Baker Tilly: Optimism Grows in Chicago's CRE Landscape

Data centers are going "gangbusters."

This year commercial real estate has been in a tough spot, as interest rates remain high and other factors such as the election cause hesitation. However, positive signs are emerging at least in Chicago.

Mike Kamienski, real estate industry leader and principal with advisory firm Baker Tilly, told GlobeSt. that he’s been noticing an “uptick in transaction volume” in the past 30 days in the metro area. It’s not exactly where the CRE sector would like it yet – but a positive development nevertheless. The activity comes as the Federal Reserve cut interest rates for the first time in four years in September after hiking them 11 times between March 2022 and July 2023 in efforts to tame inflation.

“There was a large gap for 12, or 18, months, between the buyer and seller in terms of what they thought the value of the underlying real estate was,” Kamienski said.

“That gap is closing, which is a good sign.”

Also, Kamienski cited another positive move for the Chicago market. In March, the electorate voted against imposing a real estate tax on deals worth more than $1 million. This was a part of Mayor Brandon Johnson’s “mansion tax” plan.

WINNERS AND LOSERS BY ASSET CLASS

While generally, CRE appears to be in a better place today in Chicago, it depends on the asset class.

For ones that are performing well, Kamienski listed student housing, industrial, e-commerce, and data centers. The latter one has been “going gangbusters.”

“There’s been transactions left and right,” Kamienski noted.

“Data data center transaction activity is really robust, with AI and all the things going around in the technology space, the data center space is really strong.”

On the flip side, it’s the usual suspect – office, as working habits have changed since the pandemic.

“We do really well on Tuesday, Wednesday, [and] Thursday,” Kamienski said from the point of view of the asset class. “Nobody [comes in] on Monday and Friday.”

Class B and C’s are the ones struggling the most. While Kamienski said that Class A spaces offering top-tier amenities are performing “well” – it’s still not where the industry would like it to be.

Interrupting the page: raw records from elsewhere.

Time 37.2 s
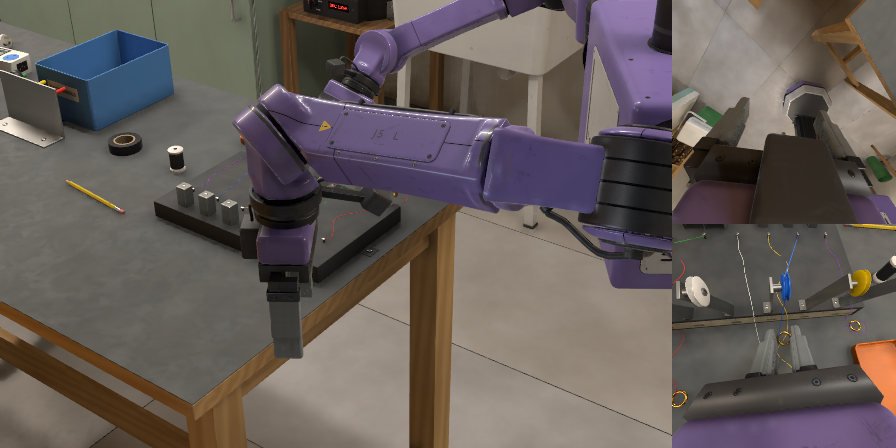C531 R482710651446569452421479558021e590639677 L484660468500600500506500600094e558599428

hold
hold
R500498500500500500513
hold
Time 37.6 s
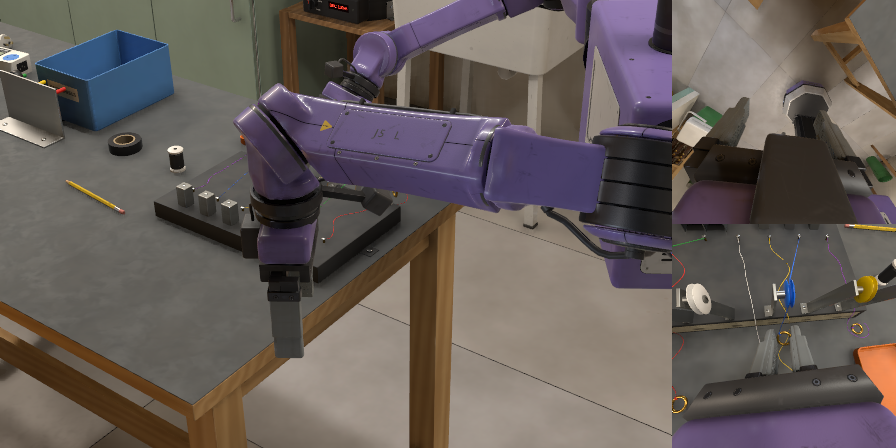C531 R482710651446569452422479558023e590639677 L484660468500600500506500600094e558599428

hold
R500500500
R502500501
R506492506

Also, multifamily has “slowed down a little bit” due to the high supply, which is outweighing the demand, according to Kamienski.

TIME TO IMPROVE ASSETS

With the CRE market not in an ideal spot for many landlords right now, Baker Tilly is advising its clients to focus on improving existing properties. This move allows a firm to maximize the value of assets and potentially sell them in the future.

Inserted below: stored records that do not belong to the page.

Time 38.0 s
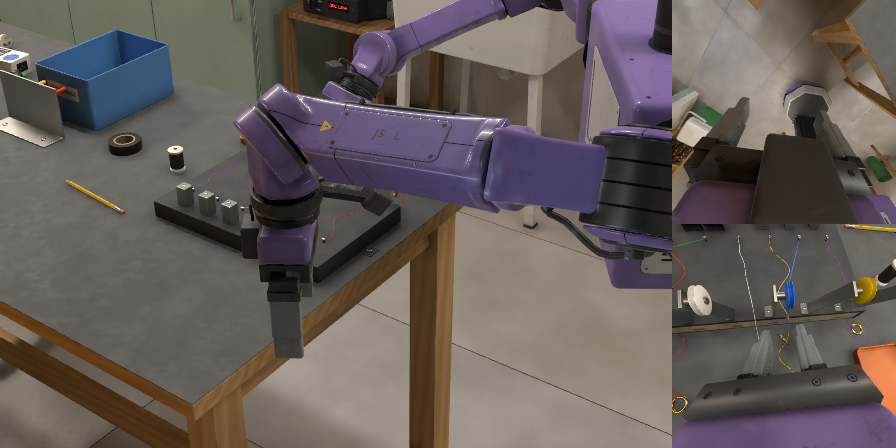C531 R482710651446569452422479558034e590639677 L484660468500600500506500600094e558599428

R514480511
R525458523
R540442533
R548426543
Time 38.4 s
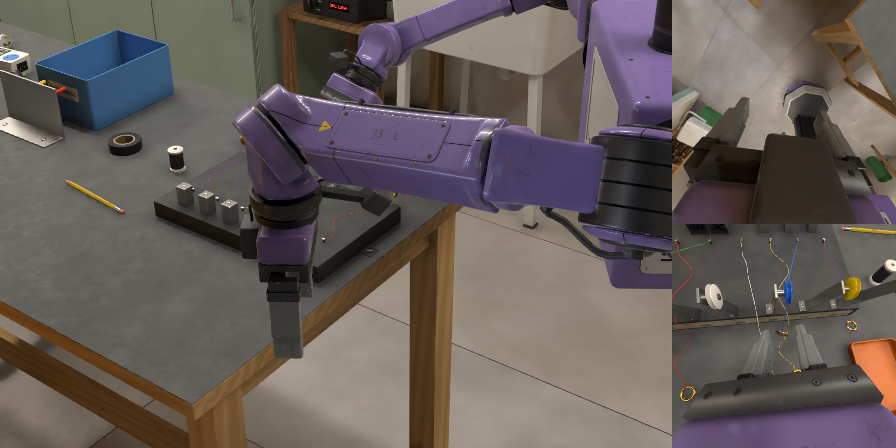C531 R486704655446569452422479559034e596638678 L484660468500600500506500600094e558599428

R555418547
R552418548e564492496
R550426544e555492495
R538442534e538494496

Another thing Baker Tilly is noticing is that developers are also improving their back offices.

While getting inside the mind of a CRE firm, Kamienski raised the following questions: “How can we be a leaner organization? Should we outsource some of the responsibilities that we currently have in-house, and find a way to be a more effective, and efficient real estate organization?”

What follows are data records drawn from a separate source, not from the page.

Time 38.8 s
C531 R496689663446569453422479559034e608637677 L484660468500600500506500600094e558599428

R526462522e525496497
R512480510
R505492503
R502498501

The moves could be a wise choice before the real estate market flips.

A BOLD PREDICTION 

Speaking of which, when will that happen exactly? The next few months could present challenges with the election and the holidays, which is always a slow cycle for CRE, according to Kamienski.

But he’s still looking at it from a bullish lens and expects CRE to be in a “strong” place by the second quarter of 2025, in anticipation of more rate cuts by the Fed.

“There’s a lot of capital sitting there on the sidelines waiting to buy and transact real estate. So, once the rates start coming down, the money is going to get spent. So it’s going to pick up fast and furious,” Kamienski noted.